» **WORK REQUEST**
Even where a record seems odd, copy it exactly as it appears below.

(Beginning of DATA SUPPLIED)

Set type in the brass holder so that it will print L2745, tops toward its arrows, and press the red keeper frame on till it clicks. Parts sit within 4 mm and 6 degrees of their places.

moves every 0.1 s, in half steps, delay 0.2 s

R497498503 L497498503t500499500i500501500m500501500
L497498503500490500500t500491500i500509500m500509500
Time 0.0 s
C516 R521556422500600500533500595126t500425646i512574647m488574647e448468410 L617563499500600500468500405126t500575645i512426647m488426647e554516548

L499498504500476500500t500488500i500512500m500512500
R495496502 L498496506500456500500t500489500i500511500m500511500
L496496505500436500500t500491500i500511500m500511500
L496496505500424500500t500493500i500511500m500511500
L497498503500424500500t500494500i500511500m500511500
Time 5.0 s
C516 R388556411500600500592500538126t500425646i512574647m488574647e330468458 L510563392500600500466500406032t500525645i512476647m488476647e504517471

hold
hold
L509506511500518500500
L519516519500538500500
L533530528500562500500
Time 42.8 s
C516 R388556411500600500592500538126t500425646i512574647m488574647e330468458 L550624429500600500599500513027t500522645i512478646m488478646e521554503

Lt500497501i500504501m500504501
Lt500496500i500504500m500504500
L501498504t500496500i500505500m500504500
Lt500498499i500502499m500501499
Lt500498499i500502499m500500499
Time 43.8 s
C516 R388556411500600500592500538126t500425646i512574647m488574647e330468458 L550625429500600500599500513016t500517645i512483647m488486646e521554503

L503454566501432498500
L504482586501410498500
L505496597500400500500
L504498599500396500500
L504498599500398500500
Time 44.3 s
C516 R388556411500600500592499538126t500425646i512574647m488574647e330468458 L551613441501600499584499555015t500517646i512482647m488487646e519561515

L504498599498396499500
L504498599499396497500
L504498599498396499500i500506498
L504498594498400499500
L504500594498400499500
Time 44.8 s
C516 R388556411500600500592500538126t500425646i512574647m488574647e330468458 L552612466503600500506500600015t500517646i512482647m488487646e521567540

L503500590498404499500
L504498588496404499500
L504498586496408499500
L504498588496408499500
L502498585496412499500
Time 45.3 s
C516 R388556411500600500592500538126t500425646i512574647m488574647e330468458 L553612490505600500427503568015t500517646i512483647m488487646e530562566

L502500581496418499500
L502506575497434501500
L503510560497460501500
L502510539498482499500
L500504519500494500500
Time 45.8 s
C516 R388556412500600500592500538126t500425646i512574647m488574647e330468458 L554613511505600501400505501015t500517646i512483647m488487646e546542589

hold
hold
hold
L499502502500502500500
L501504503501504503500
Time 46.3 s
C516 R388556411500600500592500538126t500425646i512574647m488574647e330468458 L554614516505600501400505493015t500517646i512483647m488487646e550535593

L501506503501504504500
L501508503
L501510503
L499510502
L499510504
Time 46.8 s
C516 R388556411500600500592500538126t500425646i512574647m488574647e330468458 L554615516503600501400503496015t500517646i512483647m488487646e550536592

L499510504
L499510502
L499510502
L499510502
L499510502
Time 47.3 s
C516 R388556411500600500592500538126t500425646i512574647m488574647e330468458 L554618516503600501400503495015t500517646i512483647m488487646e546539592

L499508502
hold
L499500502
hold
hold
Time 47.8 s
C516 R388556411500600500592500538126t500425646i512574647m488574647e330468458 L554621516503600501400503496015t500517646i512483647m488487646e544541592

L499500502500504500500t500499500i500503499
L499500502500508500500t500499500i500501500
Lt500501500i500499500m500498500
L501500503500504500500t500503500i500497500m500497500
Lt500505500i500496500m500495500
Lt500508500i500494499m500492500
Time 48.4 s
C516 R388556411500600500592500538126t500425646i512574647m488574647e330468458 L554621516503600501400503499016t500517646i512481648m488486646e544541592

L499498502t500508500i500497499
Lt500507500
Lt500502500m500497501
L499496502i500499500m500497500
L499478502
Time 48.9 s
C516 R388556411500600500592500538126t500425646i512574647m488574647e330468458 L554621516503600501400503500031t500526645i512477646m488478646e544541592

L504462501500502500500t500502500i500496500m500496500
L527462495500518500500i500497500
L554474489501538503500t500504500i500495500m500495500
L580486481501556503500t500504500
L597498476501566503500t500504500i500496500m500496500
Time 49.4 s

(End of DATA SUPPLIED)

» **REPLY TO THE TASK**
Set type in the brass holder so that it will print L2745, tops toward its arrows, and press the red keeper frame on till it clicks. Parts sit within 4 mm and 6 degrees of their places.

moves every 0.1 s, in half steps, delay 0.2 s

R497498503 L497498503t500499500i500501500m500501500
L497498503500490500500t500491500i500509500m500509500
Time 0.0 s
C516 R521556422500600500533500595126t500425646i512574647m488574647e448468410 L617563499500600500468500405126t500575645i512426647m488426647e554516548

L499498504500476500500t500488500i500512500m500512500
R495496502 L498496506500456500500t500489500i500511500m500511500
L496496505500436500500t500491500i500511500m500511500
L496496505500424500500t500493500i500511500m500511500
L497498503500424500500t500494500i500511500m500511500
Time 5.0 s
C516 R388556411500600500592500538126t500425646i512574647m488574647e330468458 L510563392500600500466500406032t500525645i512476647m488476647e504517471

hold
hold
L509506511500518500500
L519516519500538500500
L533530528500562500500
Time 42.8 s
C516 R388556411500600500592500538126t500425646i512574647m488574647e330468458 L550624429500600500599500513027t500522645i512478646m488478646e521554503

Lt500497501i500504501m500504501
Lt500496500i500504500m500504500
L501498504t500496500i500505500m500504500
Lt500498499i500502499m500501499
Lt500498499i500502499m500500499
Time 43.8 s
C516 R388556411500600500592500538126t500425646i512574647m488574647e330468458 L550625429500600500599500513016t500517645i512483647m488486646e521554503

L503454566501432498500
L504482586501410498500
L505496597500400500500
L504498599500396500500
L504498599500398500500
Time 44.3 s
C516 R388556411500600500592499538126t500425646i512574647m488574647e330468458 L551613441501600499584499555015t500517646i512482647m488487646e519561515

L504498599498396499500
L504498599499396497500
L504498599498396499500i500506498
L504498594498400499500
L504500594498400499500
Time 44.8 s
C516 R388556411500600500592500538126t500425646i512574647m488574647e330468458 L552612466503600500506500600015t500517646i512482647m488487646e521567540

L503500590498404499500
L504498588496404499500
L504498586496408499500
L504498588496408499500
L502498585496412499500
Time 45.3 s
C516 R388556411500600500592500538126t500425646i512574647m488574647e330468458 L553612490505600500427503568015t500517646i512483647m488487646e530562566

L502500581496418499500
L502506575497434501500
L503510560497460501500
L502510539498482499500
L500504519500494500500
Time 45.8 s
C516 R388556412500600500592500538126t500425646i512574647m488574647e330468458 L554613511505600501400505501015t500517646i512483647m488487646e546542589

hold
hold
hold
L499502502500502500500
L501504503501504503500
Time 46.3 s
C516 R388556411500600500592500538126t500425646i512574647m488574647e330468458 L554614516505600501400505493015t500517646i512483647m488487646e550535593

L501506503501504504500
L501508503
L501510503
L499510502
L499510504
Time 46.8 s
C516 R388556411500600500592500538126t500425646i512574647m488574647e330468458 L554615516503600501400503496015t500517646i512483647m488487646e550536592

L499510504
L499510502
L499510502
L499510502
L499510502
Time 47.3 s
C516 R388556411500600500592500538126t500425646i512574647m488574647e330468458 L554618516503600501400503495015t500517646i512483647m488487646e546539592

L499508502
hold
L499500502
hold
hold
Time 47.8 s
C516 R388556411500600500592500538126t500425646i512574647m488574647e330468458 L554621516503600501400503496015t500517646i512483647m488487646e544541592

L499500502500504500500t500499500i500503499
L499500502500508500500t500499500i500501500
Lt500501500i500499500m500498500
L501500503500504500500t500503500i500497500m500497500
Lt500505500i500496500m500495500
Lt500508500i500494499m500492500
Time 48.4 s
C516 R388556411500600500592500538126t500425646i512574647m488574647e330468458 L554621516503600501400503499016t500517646i512481648m488486646e544541592

L499498502t500508500i500497499
Lt500507500
Lt500502500m500497501
L499496502i500499500m500497500
L499478502
Time 48.9 s
C516 R388556411500600500592500538126t500425646i512574647m488574647e330468458 L554621516503600501400503500031t500526645i512477646m488478646e544541592

L504462501500502500500t500502500i500496500m500496500
L527462495500518500500i500497500
L554474489501538503500t500504500i500495500m500495500
L580486481501556503500t500504500
L597498476501566503500t500504500i500496500m500496500
Time 49.4 s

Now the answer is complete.